И вспыхнет пламя

— А что ты собираешься делать? — спрашиваю я.

— Просто просмотрю немного свои пометки. Получу ясную картину того, против чего мы выступаем. Но я пробегусь по этому с тобой утром. Иди спать, Китнисс, — говорит он.

Таким образом, я отправляюсь в кровать и, естественно, по прошествии нескольких часов просыпаюсь от кошмара, в котором старая женщина из Дистрикта-4 превращается в большого грызуна, поедающего мое лицо. Я знаю, что кричала, но никто не приходит. Ни Пит, ни даже один из дежурных Капитолия. Я накидываю халат, пытаясь успокоить гусиную кожу, покрывающую мое тело. Находиться в мое купе невозможно, поэтому я решаю пойти и найти кого-нибудь, кто сделает мне чай или горячий шоколад. Может, Хеймитч еще тут. Наверняка он не спит.

Я заказываю дежурному теплое молоко — наиболее успокаивающую вещь, которую я знаю. Слыша голоса из телевизионной комнаты, я вхожу в нее и нахожу там Пита. Около него на кушетке стоит коробка, присланная Эффи, в которой находятся записи прошлых Голодных Игр. Я узнаю эпизод, в котором Брут стал победителем.

Пит поднимается и останавливает видео, когда замечает меня.

— Не можешь уснуть?

— Не слишком долго, — говорю я.

Я запахиваю халат плотнее, когда вспоминаю старуху, превратившуюся в грызуна.

— Хочешь поговорить об этом? — спрашивает Пит. Иногда это может помочь, но я лишь качаю головой, чувствуя слабость оттого, что люди, с которыми я еще даже не сражалась, преследуют меня.

Когда Пит протягивает руки, я иду прямо в них. Это первый раз, с тех пор как объявили о Двадцатипятилетии Подавления, когда он проявляет некоторый вид привязанности ко мне. Он был больше похож на очень требовательного тренера, всегда подталкивая, всегда заставляя Хеймитча и меня бежать быстрее, есть больше, узнавать противника лучше. Возлюбленный? Забудь об этом. Он отказался от всего этого, даже от того, чтобы быть моим другом.

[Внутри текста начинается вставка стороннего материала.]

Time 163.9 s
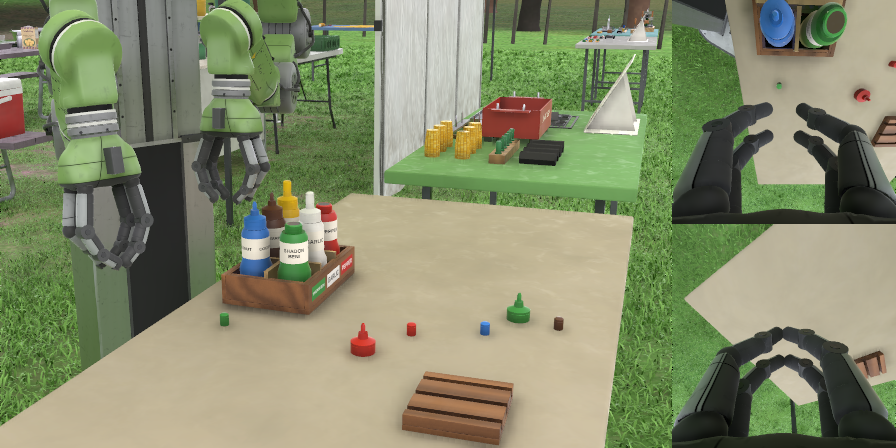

Я крепко обнимаю его руками за шею, прежде чем он заставит меня отжиматься или еще что-нибудь. Вместо этого он притягивает меня ближе и прячет свое лицо у меня в волосах. Я чувствую тепло там, где его губы просто касаются моей шеи, оно медленно растекается по всему моему телу. Это так хорошо, так невероятно хорошо, что я понимаю, что не смогу отпустить его первой.

И почему я должна? Я сказала «прощай» Гейлу. Я никогда не увижу его снова, это точно. Ничего, что я делаю сейчас, не сможет причинить ему боль. Он не увидит это, или решит, что я играла на камеры. Хотя бы этот груз упал с моих плеч.

Приходит сопровождающий из Капитолия с теплым молоком, это отрывает нас друг от друга. Он ставит поднос с дымящимся керамическим кувшином и двумя кружками на стол.

— Я принес дополнительную чашку, — говорит он.

— Спасибо, — отвечаю я.

— И я добавил ложку меда в молоко. Для сладости. И щепотку специй, — произносит он. Он смотрит на нас так, словно хочет сказать что-то еще, но потом встряхивает головой и уходит из комнаты.

— Что это с ним? — удивляюсь я.

— Думаю, он нехорошо себя чувствует из-за нас, — говорит Пит.

— Точно, — соглашаюсь я, наливая молоко.

— Я имею в виду… Не думаю, что все люди Капитолия будут рады нашему возвращению, — говорит Пит. — Или других победителей. Они привязаны к своим чемпионам.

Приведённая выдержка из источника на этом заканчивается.